The second step is to check the temperature, pressure settings, and other parts of the injection-molding machine to ensure they are working properly. This step ensures the material is melted completely before entering the molding machine. This helps eliminate problems like air bubbles or a bad finish on the surface of molded parts.

The next step is to check the molten plastic for any alien particles that could cause problems when injection molding. After the plastic has been cleaned of any small pieces, it can be inserted into a mold.

The last step in quality control is to check molded parts for gaps or other flaws. This ensures that each piece comes out of an injection-molding machine with the right shape and no flaws.

Final Inspection:

Before a part leaves the plant, this is when it is checked for flaws. Before being packed and sent out, each piece is inspected by hand to ensure that only the best ones get to customers. This process ensures that the product is of high quality and has no flaws, such as scratches, bubbles, or other flaws. If there are any problems, they are fixed before the product is packed and sent out.

People with a lot of training do the check and can find any problems with the parts and materials used to make the product. Only perfect products are sent out, so customers only get the best.

Digital Plastic Product Inspection


Once the plastic molding inspection is completed, it’s time to pack the part. Here, the package of the part must be strong enough to keep the item from getting broken while it’s being shipped. It should also tell you how to safely set up or use your product if something goes wrong. If you can, use packaging materials that can be reused or recycled.
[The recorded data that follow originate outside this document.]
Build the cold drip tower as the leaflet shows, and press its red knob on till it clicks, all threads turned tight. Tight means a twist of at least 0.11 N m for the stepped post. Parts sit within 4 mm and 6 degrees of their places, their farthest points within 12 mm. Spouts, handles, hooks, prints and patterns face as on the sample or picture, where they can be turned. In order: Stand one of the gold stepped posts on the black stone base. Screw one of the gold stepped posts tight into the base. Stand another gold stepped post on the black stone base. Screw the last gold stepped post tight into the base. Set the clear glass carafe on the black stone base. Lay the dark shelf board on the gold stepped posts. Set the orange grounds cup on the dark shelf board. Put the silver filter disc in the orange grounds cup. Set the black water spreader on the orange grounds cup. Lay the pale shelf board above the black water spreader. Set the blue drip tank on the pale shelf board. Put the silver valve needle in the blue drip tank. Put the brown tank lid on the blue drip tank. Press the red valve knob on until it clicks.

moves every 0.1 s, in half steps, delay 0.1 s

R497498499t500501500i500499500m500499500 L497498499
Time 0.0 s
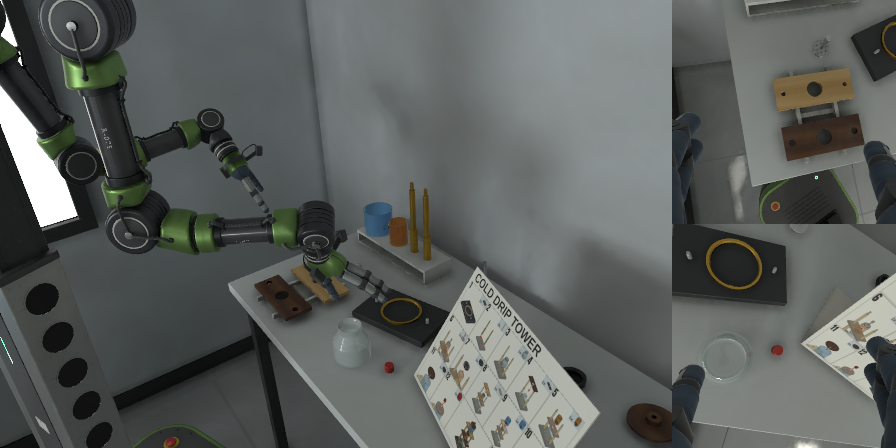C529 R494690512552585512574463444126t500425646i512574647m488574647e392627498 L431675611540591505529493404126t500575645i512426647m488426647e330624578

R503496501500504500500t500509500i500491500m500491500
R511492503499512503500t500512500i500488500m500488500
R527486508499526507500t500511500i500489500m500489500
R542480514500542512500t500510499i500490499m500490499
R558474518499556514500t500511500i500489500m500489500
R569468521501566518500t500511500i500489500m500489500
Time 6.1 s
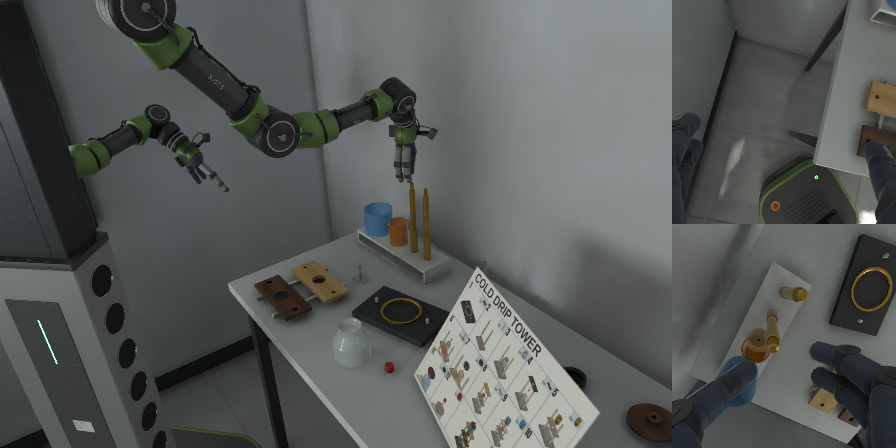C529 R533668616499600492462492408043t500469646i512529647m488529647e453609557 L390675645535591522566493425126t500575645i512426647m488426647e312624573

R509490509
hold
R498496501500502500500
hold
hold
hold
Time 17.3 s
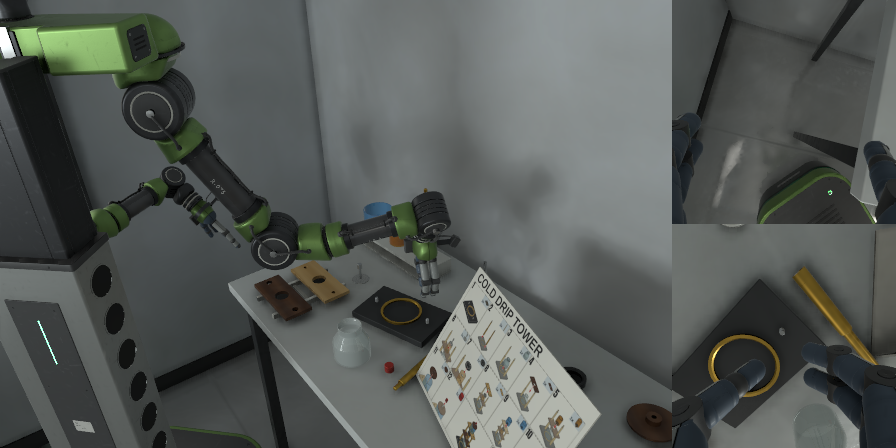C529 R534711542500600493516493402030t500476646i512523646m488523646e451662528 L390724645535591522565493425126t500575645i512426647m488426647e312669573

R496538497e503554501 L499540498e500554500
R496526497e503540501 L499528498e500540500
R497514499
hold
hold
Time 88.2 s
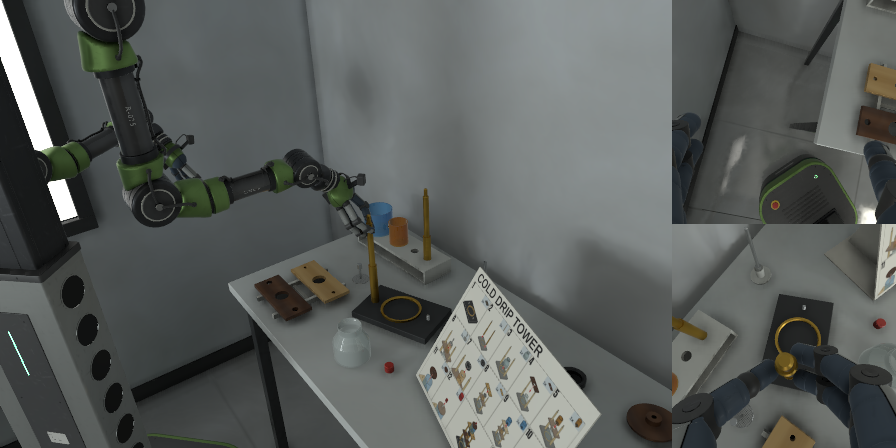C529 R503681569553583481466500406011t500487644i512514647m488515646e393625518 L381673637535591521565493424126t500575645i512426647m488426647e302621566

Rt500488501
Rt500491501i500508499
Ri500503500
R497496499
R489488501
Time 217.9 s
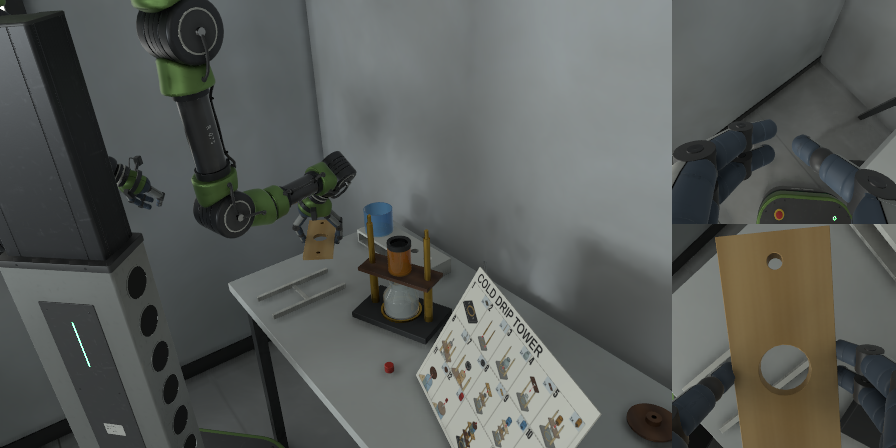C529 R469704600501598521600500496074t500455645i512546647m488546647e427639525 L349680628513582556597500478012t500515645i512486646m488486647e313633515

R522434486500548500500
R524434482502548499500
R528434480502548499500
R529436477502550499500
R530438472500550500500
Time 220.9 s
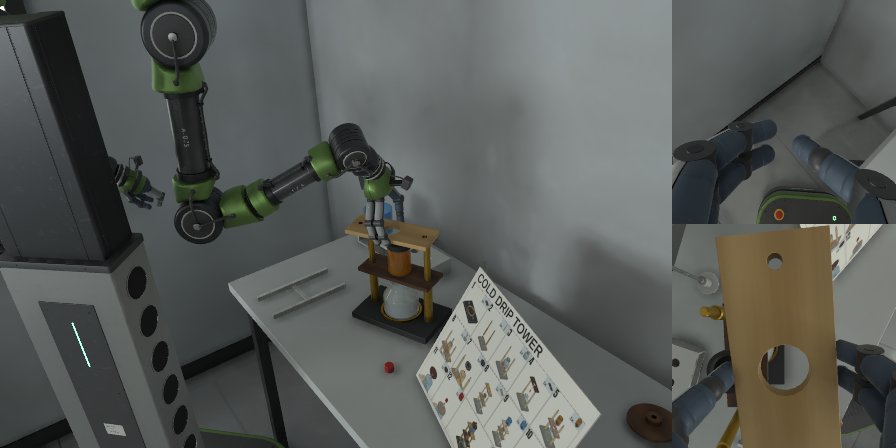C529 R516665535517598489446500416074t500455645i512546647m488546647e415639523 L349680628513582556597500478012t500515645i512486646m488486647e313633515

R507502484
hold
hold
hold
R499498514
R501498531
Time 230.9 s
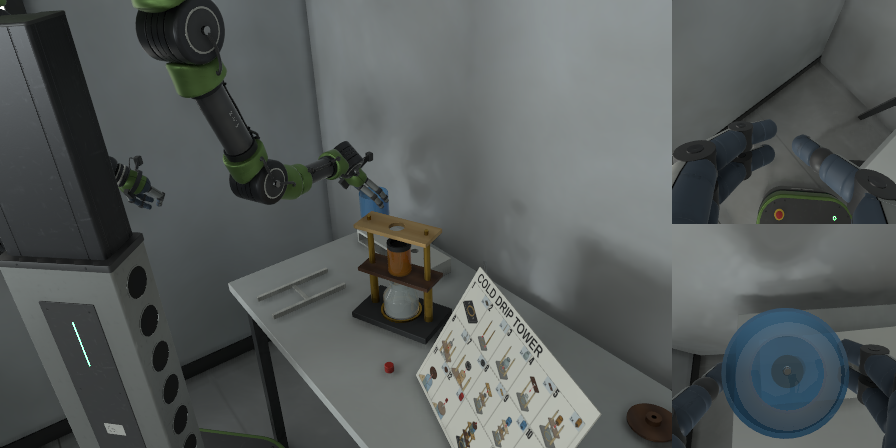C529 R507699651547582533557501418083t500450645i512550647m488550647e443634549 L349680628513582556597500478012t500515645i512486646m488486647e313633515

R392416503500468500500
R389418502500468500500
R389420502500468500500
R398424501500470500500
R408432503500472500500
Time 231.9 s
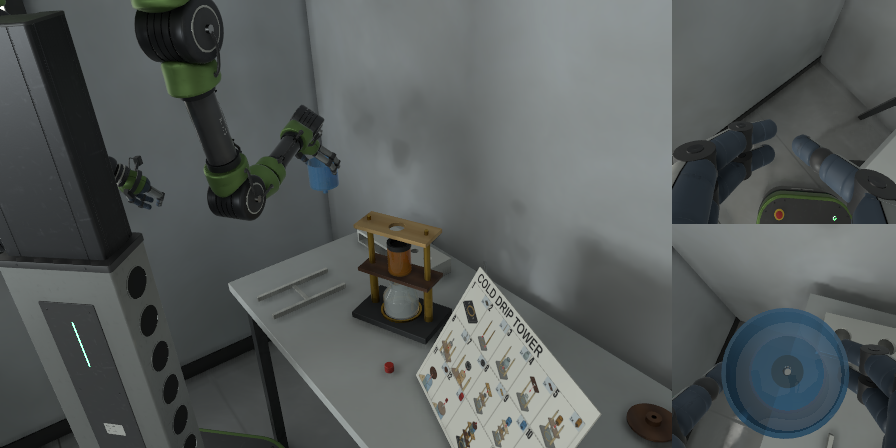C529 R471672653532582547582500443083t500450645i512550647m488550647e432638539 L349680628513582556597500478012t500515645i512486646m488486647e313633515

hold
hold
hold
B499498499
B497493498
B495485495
This is better for your world and ours.


Quality is a word that is often used as a buzzword and in brand phrases, but it can mean different things to different people and groups. With quality in mind, a company needs a way to describe what quality is and how it is measured and managed.

If you need a new strategic partner, you might want to look for one like Prototool, which has an ISO9001:2015 certification. This is important because it shows that a business or organization has a structured focus, clear measurements based on customer needs and rules, and how the structure is used.

This way, you can seek professional assistance to understand what quality is and how to measure it.